Draft Genome Sequence of a Multidrug-Resistant New Delhi Metallo-β-Lactamase-1 (NDM-1)-Producing Escherichia coli Isolate Obtained in Singapore.

We report the draft genome sequence of a New Delhi metallo-β-lactamase-1 (NDM-1)-positive Escherichia coli isolate obtained from a surgical patient. The assembled data indicate the presence of 3 multidrug resistance plasmids, 1 of which shares 100% identity with an NDM-1 plasmid isolated previously from a nearby hospital, suggesting possible local transmission.

GENOME ANNOUNCEMENT

Antimicrobial resistance in bacteria is a growing global public health problem. In its latest report, the United States CDC estimated that at least 2 million people became infected with antimicrobial-resistant bacteria, and >23,000 people die each year as a result (1). This rapid increase in antimicrobial resistance, coupled with the dwindling pipeline of effective antimicrobial armamentarium, has raised tremendous concern about the emergence of a doomsday organism. This concern is certainly warranted for the NDM-1-positive Enterobacteriacae, as bacteria that produce NDM-1 β-lactamase are typically resistant to a wide range of antibiotics, including carbapenems, one of the last-resort drugs for many bacterial infections (2, 3).

A 29-year-old male subject was admitted to Tan Tock Seng Hospital in 2010 for an accidental fall resulting in a 5th cervical spine fracture and spinal cord injury. He underwent surgical decompression, reconstruction, and stabilization with a good neurological outcome. The subject was in a rehabilitation ward with another patient. When this patient was identified as having an NDM-1 Escherichia coli infection, the subject had a rectal swab done as part of contact screening, as per the hospital protocol. Whole-genome sequencing (WGS) was performed on the NDM-1 E. coli isolate. Phenotypic characterization of the isolate identified resistance to at least 17 clinically used antibiotics, including second- and third-generation cephalosporins and carbapenems, but it remained susceptible to gentamicin and polymyxin B.

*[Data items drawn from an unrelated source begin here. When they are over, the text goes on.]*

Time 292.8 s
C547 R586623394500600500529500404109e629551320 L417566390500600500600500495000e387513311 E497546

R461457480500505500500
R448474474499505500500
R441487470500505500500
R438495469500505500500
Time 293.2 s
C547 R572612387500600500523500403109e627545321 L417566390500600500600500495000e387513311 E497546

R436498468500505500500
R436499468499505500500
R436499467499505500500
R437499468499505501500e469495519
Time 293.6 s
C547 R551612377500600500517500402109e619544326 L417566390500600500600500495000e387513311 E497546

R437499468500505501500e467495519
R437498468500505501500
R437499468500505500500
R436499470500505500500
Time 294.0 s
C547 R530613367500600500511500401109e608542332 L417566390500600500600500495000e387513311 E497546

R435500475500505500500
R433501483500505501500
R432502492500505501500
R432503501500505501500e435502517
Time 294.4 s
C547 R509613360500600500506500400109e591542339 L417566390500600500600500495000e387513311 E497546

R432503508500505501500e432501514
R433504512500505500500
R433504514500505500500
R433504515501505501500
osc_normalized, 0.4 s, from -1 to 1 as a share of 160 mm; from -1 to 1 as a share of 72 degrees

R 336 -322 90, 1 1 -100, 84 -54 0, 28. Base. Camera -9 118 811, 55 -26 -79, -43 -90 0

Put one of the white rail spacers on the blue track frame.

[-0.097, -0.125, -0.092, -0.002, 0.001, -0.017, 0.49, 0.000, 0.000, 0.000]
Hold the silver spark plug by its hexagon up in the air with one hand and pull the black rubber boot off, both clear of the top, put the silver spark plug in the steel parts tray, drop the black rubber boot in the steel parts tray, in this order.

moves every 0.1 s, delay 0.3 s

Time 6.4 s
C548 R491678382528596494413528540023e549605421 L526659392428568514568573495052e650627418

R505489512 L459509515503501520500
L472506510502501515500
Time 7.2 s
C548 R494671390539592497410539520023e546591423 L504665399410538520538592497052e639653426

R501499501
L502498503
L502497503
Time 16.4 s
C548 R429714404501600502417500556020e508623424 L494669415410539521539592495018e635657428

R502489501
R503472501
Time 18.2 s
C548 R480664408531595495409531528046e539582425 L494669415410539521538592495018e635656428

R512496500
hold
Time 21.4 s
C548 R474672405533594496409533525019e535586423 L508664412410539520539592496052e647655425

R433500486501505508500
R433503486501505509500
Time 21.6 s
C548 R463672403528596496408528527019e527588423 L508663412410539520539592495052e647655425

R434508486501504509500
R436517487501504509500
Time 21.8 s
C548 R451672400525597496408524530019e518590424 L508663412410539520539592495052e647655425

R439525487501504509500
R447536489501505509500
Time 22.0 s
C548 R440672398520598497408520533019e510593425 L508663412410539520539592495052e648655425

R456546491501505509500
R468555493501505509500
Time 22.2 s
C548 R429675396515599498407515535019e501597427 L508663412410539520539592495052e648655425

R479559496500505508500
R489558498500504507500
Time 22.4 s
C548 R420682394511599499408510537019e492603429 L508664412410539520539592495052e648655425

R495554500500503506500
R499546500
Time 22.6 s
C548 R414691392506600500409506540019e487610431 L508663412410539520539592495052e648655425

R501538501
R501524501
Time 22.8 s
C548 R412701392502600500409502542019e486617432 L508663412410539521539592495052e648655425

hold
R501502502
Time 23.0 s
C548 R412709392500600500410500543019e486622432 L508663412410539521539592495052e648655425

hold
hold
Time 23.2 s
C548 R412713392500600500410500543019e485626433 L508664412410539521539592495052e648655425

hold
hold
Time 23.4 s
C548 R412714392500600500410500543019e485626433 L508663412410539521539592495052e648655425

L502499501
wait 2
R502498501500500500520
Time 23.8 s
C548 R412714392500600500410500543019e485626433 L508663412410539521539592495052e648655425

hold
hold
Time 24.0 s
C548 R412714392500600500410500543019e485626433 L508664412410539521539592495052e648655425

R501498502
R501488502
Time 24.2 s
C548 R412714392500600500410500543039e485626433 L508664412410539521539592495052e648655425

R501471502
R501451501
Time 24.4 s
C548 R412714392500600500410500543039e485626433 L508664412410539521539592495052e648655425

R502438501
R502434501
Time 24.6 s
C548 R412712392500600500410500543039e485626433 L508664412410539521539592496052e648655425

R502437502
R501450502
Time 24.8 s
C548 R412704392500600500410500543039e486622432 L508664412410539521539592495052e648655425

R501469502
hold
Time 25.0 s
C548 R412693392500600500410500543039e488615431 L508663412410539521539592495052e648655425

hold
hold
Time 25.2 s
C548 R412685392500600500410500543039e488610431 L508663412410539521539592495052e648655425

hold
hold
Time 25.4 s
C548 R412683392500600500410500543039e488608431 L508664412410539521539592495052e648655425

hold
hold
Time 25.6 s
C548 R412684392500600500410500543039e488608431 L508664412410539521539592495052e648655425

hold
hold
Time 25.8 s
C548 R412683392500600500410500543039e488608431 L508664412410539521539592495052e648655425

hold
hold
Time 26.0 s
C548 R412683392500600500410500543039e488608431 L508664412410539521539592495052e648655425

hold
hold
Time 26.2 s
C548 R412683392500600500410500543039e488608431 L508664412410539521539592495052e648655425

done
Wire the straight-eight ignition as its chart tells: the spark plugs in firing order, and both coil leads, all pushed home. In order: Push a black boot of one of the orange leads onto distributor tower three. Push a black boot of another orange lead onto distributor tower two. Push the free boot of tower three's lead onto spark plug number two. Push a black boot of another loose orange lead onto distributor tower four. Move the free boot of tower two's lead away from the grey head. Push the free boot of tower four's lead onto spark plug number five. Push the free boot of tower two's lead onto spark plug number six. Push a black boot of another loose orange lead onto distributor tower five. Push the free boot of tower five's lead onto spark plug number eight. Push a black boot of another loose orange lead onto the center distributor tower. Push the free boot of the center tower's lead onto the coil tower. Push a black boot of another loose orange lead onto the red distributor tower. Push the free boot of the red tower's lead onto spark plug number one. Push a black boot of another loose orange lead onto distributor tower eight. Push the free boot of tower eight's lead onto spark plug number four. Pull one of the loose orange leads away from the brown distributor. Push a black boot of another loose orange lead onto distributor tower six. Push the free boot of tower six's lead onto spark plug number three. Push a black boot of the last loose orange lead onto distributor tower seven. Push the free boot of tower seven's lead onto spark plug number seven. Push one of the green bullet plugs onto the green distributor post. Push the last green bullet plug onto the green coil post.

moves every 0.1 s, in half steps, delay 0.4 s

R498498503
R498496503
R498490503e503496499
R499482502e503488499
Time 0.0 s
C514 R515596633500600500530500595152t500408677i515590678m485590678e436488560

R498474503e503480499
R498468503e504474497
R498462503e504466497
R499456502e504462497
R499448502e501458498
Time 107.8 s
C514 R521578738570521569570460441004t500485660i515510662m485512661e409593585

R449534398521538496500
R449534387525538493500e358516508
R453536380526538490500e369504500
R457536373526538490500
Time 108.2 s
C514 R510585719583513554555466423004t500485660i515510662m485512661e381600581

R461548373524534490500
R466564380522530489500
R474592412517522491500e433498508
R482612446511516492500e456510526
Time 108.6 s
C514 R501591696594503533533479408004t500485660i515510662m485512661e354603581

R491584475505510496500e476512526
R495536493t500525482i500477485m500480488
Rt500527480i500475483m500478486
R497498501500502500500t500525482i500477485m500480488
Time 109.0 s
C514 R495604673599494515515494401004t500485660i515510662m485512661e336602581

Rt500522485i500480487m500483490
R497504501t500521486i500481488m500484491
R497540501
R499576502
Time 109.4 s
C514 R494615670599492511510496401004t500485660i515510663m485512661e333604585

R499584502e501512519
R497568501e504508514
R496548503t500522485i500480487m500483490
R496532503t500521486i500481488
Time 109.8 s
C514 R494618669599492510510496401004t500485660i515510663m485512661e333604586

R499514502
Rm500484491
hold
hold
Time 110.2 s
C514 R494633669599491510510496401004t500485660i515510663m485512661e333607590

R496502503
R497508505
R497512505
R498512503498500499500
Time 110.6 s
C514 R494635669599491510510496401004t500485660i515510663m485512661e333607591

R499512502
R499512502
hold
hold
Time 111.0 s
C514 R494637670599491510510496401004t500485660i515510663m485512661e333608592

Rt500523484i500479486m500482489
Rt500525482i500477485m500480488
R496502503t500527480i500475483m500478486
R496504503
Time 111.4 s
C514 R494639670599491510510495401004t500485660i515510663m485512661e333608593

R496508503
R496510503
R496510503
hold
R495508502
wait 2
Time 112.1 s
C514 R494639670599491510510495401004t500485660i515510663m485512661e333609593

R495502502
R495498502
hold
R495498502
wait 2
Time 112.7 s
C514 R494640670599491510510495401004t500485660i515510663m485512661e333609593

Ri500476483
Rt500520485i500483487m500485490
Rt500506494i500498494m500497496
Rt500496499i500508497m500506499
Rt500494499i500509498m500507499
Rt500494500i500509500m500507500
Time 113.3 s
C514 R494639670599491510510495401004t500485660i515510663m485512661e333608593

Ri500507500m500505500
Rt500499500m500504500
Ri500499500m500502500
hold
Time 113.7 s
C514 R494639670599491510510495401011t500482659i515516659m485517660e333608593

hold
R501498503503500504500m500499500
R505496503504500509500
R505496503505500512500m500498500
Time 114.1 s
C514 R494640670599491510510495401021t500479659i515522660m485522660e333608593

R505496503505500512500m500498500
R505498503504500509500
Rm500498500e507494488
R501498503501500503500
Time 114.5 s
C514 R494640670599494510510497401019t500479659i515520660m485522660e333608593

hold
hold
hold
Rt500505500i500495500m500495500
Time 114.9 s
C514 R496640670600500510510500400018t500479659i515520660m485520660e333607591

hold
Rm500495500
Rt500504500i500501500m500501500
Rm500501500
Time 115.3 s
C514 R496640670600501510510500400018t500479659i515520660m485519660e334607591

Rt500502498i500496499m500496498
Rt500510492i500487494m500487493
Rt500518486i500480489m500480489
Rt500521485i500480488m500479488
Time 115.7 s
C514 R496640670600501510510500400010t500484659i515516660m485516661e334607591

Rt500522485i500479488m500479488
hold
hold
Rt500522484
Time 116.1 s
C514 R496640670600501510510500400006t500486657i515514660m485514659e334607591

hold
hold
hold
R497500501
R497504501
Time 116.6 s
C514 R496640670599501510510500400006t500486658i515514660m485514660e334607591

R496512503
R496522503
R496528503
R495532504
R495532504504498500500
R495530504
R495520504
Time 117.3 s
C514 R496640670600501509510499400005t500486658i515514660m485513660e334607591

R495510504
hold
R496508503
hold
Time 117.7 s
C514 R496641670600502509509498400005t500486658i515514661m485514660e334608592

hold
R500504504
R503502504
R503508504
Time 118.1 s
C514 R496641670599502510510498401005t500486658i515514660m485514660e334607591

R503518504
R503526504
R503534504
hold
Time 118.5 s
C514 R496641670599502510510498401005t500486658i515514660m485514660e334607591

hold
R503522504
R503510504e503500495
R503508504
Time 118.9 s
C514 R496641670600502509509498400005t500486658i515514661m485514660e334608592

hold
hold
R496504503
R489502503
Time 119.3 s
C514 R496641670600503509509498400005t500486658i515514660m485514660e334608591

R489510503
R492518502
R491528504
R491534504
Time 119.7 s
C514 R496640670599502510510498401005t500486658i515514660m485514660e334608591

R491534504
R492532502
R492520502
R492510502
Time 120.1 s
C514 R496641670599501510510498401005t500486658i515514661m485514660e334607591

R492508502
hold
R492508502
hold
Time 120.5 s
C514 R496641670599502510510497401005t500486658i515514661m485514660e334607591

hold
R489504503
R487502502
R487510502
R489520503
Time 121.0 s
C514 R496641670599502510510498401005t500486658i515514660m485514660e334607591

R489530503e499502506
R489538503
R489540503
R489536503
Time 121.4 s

Genomic DNA was extracted from an overnight culture using MagNA Pure Compact (Roche Applied Science, Germany), and the Illumina Nextera XT sample prep kit was used to prepare the sequencing library for WGS on the Illumina MiSeq platform, generating 848,394 pass-filtered 250-bp paired-end reads. De novo assembly was performed using Velvet, with a k-mer value of 63, producing 242 contigs with a total length of 5,258,026 bp and an N50 of 90,507 bp. The contigs were then searched against the NCBI NT database (http://www.ncbi.nlm.nih.gov/genbank/index.html) using BLAST (4), identifying strain NA114 (accession no. CP002797.2) as the most probable E. coli strain, with a genomic coverage of 88.7%. Additionally, three circular plasmids were identified, with minimum 90% genomic coverage. Strains PECOS88 (accession no. CU928146.1) and pG-09EL71 (accession no. CP003303.1) were previously identified as E. coli. Interestingly, the third plasmid shares complete 100% identity with the NDM-1-encoding plasmid pTR3 (accession no. JQ349086.2), which was reported to be isolated from a patient admitted into another hospital in Singapore (5). This finding suggests possible epidemiological links between the two plasmids.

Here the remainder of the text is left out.